The code reuses CATEGORY_LIMIT = 1000, which means worst case we can end up with 2 msearch queries for baseline and deviation with each 1000 queries looking for counts of categorize patterns.
CATEGORY_LIMIT: https://github.com/elastic/kibana/blob/main/x-pack/platform/packages/shared/ml/aiops_log_pattern_analysis/create_category_request.ts#L17fetchCategoryCounts: x-pack/platform/packages/shared/ml/aiops_log_rate_analysis/queries/fetch_category_counts.ts`
On an outer level for running analysis on keyword and text fields we apply chunking and maintain a queue to split queries but that's not happening in this case for these inner msearch queries. This can overload and potentially OOM clusters.
This code is used 1) on the main AIOps Log Rate Analysis page in the ML plugin, 2) on O11Y Alert Details pages contextual insights.
Since CATEGORY_LIMIT is hard coded and not configurable, this needs to be fixed to make the feature more resilient.
Options to fix this
Quick fix: Remove text field analysis from contextual insights here: https://github.com/elastic/kibana/blob/main/x-pack/platform/packages/shared/ml/aiops_log_rate_analysis/queries/fetch_log_rate_analysis_for_alert.ts#L158 - Obviously the analysis will no longer identify significant text patterns (will still identify significant keyword fields) but it eliminats the risk of running into large msearches completely
Quick fix alternative: Overwrite the CATEGORY_LIMIT to something much smaller, for example in x-pack/platform/packages/shared/ml/aiops_log_rate_analysis/queries/fetch_categories.ts with something like:
request.query = query;
if (request.aggs.categories?.categorize_text) {
request.aggs.categories.categorize_text.size = 50;
}
This means we'll likely miss low-count/long-tail but still significant text patterns but it will still identify high-count ones.
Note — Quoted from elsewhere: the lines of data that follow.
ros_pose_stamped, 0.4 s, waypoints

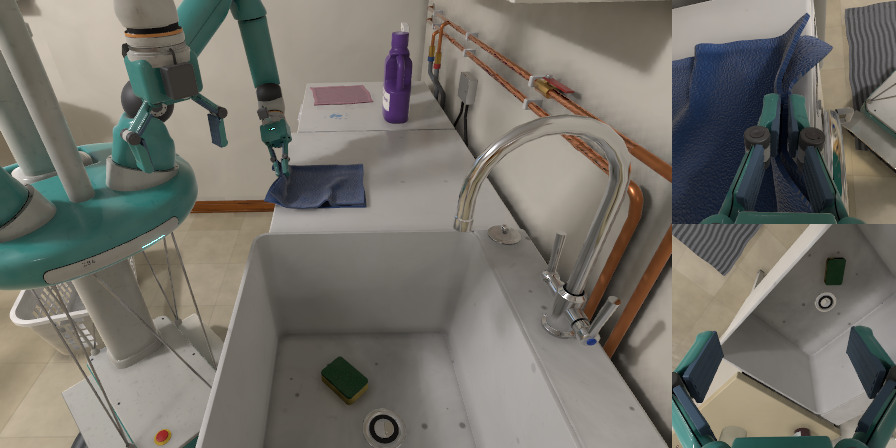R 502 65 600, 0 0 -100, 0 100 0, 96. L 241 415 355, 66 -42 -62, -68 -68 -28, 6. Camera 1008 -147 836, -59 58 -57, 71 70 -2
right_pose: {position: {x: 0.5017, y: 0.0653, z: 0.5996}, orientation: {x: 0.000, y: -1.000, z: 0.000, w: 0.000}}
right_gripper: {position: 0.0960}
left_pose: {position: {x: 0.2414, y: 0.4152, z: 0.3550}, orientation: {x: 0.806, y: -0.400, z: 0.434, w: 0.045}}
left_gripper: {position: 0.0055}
Longer term fix: Similar to how we chunk/queue requests on the outer level for the list of fields to analyse, we'd need to create another inner chunked queue for these requests to not throw all requests into a single msearch.
Maybe related: On the log rate analysis page in the ML plugin there's a setting to exclude frozen data which is ON to exclude by default. That is likely not the case on the O11Y alert details page where the feature gets used as part of contextual insights.